E’ dal lontano 1990 che la normativa, a piccoli passi, spinge verso forme di aggregazione, incentivandole, ma con scarsi risultati. Da anni giace in Parlamento un disegno di legge che impone la fusione dei piccoli Comuni, ma i partiti, a turno, si defilano e non avviano un vero dibattito, forse perché ciò che preme è solo il consenso elettorale personale e non di rendersi promotore di scelte forti, forse rivoluzionarie, sicuramente volte al risparmio di risorse e di snellimento delle procedure burocratiche.

Se il cittadino è principio e fine dell’azione politica ed amministrativa, occorre un’azione pedagogica che educhi al cambiamento, senza grandi ed inutili melodrammi.
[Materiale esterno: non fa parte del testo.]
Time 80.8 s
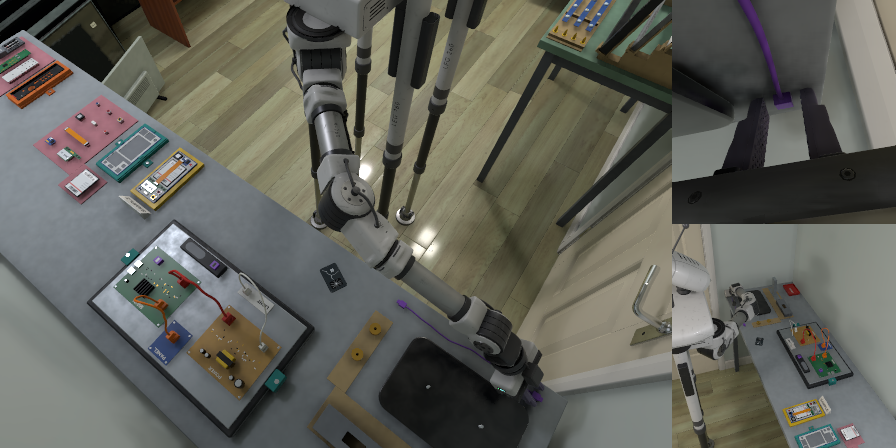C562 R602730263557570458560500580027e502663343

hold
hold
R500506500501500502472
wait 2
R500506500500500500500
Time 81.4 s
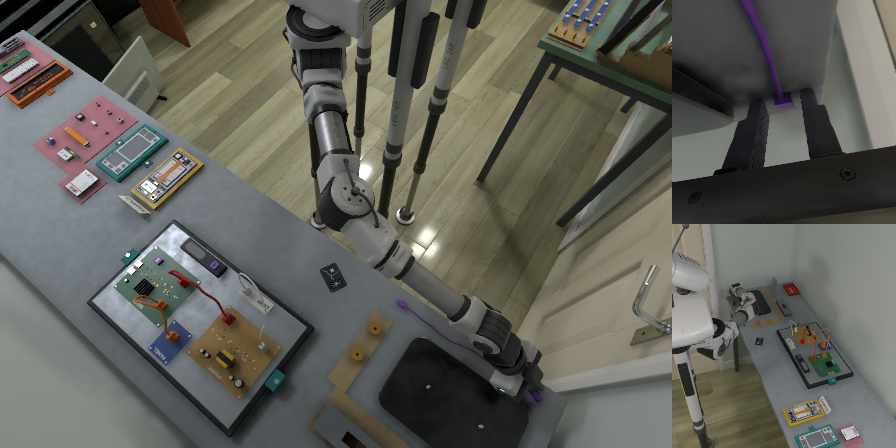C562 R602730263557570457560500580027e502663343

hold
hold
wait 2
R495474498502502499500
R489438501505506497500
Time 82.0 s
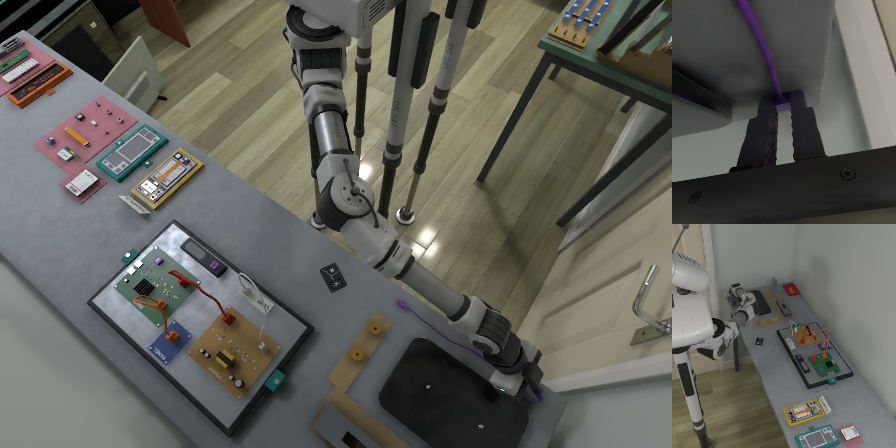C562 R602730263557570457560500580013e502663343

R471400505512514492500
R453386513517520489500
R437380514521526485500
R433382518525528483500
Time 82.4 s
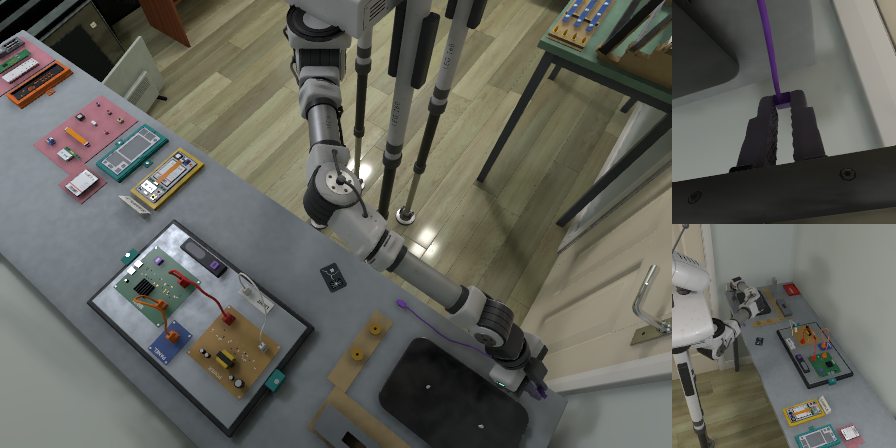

La fusione dei piccoli Comuni è un passaggio obbligato per il rilancio di una pubblica amministrazione più snella e se gli eletti non ne colgono l’importanza, allora dovrà essere la popolazione a dimostrare maturità ed a chiedere che nei programmi elettorali sia inserito quanto meno l’avvio di esperienze di condivisione e di solidarietà istituzionale tra enti.

Fondere i piccoli Comuni ha valenza rilevante solo dal punto di vista amministrativo e non incide invece, come forse si teme, sulle tradizioni e le tipicità di un luogo, da tutelare e da preservare a prescindere da ogni scelta. C’è da dire però che oggi ha senso parlare di fusione se esiste la volontà di ricercare ciò che accomuna, piuttosto che evidenziare le piccole-grandi differenze «di paese».

L’integrazione, l’inclusione, l’accoglienza, devono essere concetti fondanti del patrimonio culturale della civiltà contemporanea; certamente sono valori da esternare in ogni manifestazione volta ad ospitare ed aiutare chi viene da lontano, ma prima devono diventare espressioni quotidiana di vita vissuta con il vicino di casa, con chi abita a pochi metri o chilometri da noi, anche se formalmente residente in un altro Comune.
Sono i confini mentali, prima che fisici, a dover essere ridisegnati con una matita rossa. La matita rossa dell’Amore, che è poi il valore fondamentale di ogni azione positiva.